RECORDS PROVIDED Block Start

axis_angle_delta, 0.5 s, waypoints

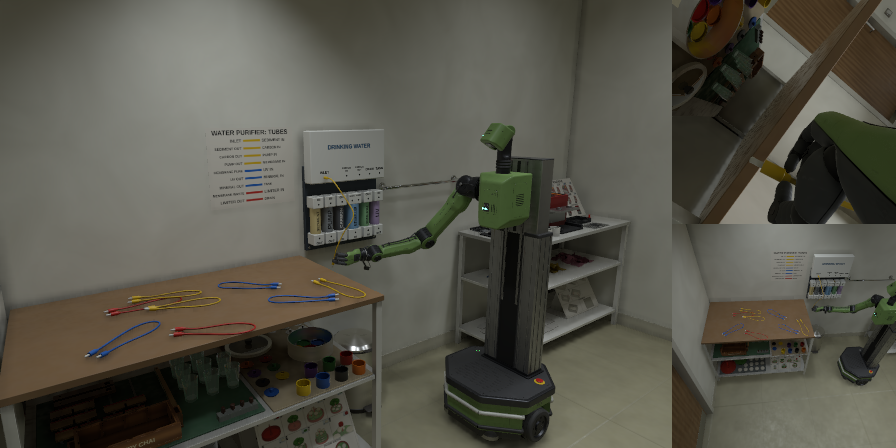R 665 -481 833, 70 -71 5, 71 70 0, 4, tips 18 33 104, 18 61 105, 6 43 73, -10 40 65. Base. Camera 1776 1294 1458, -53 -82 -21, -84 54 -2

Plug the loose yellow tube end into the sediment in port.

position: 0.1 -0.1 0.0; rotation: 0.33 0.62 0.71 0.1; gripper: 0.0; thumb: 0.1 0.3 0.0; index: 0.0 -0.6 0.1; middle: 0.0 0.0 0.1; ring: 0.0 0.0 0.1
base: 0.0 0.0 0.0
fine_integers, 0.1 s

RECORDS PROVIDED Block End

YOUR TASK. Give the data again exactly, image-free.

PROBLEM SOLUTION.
axis_angle_delta, 0.5 s, waypoints

R 665 -481 833, 70 -71 5, 71 70 0, 4, tips 18 33 104, 18 61 105, 6 43 73, -10 40 65. Base. Camera 1776 1294 1458, -53 -82 -21, -84 54 -2

Plug the loose yellow tube end into the sediment in port.

position: 0.1 -0.1 0.0; rotation: 0.33 0.62 0.71 0.1; gripper: 0.0; thumb: 0.1 0.3 0.0; index: 0.0 -0.6 0.1; middle: 0.0 0.0 0.1; ring: 0.0 0.0 0.1
base: 0.0 0.0 0.0
fine_integers, 0.1 s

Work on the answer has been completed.